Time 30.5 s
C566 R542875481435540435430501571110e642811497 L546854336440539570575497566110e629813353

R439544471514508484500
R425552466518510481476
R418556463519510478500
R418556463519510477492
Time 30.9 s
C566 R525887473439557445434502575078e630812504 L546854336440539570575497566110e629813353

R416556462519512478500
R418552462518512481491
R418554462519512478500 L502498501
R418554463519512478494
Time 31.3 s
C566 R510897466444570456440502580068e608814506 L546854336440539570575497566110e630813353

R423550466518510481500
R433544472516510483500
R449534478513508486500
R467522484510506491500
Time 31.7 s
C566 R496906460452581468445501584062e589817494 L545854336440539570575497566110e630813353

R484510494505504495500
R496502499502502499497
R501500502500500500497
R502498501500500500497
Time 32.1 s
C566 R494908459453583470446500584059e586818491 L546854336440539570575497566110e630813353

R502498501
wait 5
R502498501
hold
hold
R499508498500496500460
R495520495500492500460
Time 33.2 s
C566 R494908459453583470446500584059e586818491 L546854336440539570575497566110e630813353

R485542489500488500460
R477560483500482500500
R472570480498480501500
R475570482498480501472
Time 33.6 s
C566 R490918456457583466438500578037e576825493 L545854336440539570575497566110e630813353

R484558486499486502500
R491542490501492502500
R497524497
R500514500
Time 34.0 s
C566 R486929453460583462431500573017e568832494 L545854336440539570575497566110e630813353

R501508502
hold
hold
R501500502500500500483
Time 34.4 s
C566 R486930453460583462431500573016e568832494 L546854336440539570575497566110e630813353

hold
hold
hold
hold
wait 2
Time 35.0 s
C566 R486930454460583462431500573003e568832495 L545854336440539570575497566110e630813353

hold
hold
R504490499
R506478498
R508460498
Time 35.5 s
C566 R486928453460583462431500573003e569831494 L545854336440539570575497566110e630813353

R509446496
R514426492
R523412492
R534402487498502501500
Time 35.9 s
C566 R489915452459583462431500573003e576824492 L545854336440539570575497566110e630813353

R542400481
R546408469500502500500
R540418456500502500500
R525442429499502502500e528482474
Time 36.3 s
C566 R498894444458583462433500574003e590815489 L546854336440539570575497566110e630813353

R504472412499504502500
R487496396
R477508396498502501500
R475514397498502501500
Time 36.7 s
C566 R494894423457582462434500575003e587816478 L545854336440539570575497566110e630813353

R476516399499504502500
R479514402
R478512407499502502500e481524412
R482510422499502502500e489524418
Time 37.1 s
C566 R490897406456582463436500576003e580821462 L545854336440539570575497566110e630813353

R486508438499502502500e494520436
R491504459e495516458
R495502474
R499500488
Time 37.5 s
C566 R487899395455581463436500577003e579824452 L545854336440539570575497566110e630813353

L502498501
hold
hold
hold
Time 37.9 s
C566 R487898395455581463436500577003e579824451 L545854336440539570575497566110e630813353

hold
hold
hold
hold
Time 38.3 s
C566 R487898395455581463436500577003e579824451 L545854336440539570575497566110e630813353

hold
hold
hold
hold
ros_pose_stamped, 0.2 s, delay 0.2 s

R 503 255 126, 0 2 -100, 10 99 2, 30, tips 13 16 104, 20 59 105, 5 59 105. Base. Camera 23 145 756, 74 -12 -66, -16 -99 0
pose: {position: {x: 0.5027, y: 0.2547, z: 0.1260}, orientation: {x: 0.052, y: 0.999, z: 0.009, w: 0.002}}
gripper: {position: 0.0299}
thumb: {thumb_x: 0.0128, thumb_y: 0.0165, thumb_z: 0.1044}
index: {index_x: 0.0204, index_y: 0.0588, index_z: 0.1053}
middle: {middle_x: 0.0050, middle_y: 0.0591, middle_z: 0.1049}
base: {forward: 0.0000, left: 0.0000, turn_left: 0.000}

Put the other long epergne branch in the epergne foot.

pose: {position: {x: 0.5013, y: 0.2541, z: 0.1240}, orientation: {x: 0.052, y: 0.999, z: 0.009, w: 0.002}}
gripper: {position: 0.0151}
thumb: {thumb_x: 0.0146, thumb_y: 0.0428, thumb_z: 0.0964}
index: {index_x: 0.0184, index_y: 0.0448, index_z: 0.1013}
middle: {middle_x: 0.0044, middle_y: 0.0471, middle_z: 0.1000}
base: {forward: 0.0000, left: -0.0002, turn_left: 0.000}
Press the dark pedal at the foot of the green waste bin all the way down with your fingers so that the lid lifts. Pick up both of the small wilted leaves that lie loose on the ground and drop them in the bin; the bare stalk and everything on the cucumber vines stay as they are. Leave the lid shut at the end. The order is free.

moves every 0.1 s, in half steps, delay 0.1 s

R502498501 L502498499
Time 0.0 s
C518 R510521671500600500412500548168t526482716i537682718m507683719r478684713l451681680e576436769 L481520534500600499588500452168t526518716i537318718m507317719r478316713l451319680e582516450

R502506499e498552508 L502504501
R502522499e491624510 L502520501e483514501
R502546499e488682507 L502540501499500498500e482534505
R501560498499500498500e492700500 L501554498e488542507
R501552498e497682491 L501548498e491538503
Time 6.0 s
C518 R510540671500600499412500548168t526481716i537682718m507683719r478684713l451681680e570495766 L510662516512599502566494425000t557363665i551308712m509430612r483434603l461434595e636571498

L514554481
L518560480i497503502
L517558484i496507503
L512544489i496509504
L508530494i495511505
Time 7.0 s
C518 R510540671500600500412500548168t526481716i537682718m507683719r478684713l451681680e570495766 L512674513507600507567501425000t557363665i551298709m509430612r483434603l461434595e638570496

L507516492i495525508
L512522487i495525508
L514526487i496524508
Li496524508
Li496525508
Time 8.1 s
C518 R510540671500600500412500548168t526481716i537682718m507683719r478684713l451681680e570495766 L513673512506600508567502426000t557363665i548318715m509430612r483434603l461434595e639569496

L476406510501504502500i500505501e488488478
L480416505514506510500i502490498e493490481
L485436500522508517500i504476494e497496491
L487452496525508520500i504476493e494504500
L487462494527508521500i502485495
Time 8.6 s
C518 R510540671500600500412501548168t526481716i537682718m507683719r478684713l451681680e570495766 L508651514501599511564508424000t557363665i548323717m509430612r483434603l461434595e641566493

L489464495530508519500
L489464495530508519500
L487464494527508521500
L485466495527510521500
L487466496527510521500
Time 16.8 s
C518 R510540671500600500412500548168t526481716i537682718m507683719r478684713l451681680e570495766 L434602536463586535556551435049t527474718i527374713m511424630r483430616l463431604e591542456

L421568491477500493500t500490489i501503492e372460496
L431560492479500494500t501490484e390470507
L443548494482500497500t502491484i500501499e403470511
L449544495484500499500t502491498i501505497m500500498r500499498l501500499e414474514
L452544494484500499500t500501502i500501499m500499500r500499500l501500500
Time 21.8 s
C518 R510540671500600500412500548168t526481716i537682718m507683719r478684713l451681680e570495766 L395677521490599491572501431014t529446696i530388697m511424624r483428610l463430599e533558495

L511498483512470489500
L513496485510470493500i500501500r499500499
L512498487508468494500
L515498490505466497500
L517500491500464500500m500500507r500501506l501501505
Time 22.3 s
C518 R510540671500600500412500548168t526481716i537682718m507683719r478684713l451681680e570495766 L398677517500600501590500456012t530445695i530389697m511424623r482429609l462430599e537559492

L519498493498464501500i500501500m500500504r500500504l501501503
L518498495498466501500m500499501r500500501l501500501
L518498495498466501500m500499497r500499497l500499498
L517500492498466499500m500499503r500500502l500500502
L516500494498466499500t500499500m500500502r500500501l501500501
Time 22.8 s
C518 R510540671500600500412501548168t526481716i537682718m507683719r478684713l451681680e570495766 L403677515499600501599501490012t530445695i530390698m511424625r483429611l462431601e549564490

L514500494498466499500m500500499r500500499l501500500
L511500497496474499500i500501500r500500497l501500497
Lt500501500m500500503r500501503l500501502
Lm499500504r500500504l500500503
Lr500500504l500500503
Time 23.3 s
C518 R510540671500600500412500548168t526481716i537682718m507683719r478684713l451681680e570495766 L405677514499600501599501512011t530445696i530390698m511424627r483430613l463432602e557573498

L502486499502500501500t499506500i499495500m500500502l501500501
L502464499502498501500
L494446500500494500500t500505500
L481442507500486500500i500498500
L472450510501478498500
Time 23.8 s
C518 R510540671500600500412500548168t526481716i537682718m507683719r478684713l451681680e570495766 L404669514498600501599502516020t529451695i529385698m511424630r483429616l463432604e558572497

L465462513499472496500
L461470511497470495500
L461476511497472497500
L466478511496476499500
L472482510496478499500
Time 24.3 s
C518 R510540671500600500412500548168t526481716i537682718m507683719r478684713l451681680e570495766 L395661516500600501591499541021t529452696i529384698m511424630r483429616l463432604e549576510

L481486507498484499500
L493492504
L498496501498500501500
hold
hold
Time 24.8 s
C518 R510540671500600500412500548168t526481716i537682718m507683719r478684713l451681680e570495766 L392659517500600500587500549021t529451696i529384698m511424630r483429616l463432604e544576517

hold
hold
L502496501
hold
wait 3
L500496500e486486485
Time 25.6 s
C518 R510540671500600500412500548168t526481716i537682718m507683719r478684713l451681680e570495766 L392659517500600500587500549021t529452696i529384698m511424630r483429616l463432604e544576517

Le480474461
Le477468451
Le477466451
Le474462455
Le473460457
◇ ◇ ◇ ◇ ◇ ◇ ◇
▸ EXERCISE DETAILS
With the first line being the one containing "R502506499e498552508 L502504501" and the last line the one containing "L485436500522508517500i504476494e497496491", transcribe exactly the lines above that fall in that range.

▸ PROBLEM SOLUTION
R502506499e498552508 L502504501
R502522499e491624510 L502520501e483514501
R502546499e488682507 L502540501499500498500e482534505
R501560498499500498500e492700500 L501554498e488542507
R501552498e497682491 L501548498e491538503
Time 6.0 s
C518 R510540671500600499412500548168t526481716i537682718m507683719r478684713l451681680e570495766 L510662516512599502566494425000t557363665i551308712m509430612r483434603l461434595e636571498

L514554481
L518560480i497503502
L517558484i496507503
L512544489i496509504
L508530494i495511505
Time 7.0 s
C518 R510540671500600500412500548168t526481716i537682718m507683719r478684713l451681680e570495766 L512674513507600507567501425000t557363665i551298709m509430612r483434603l461434595e638570496

L507516492i495525508
L512522487i495525508
L514526487i496524508
Li496524508
Li496525508
Time 8.1 s
C518 R510540671500600500412500548168t526481716i537682718m507683719r478684713l451681680e570495766 L513673512506600508567502426000t557363665i548318715m509430612r483434603l461434595e639569496

L476406510501504502500i500505501e488488478
L480416505514506510500i502490498e493490481
L485436500522508517500i504476494e497496491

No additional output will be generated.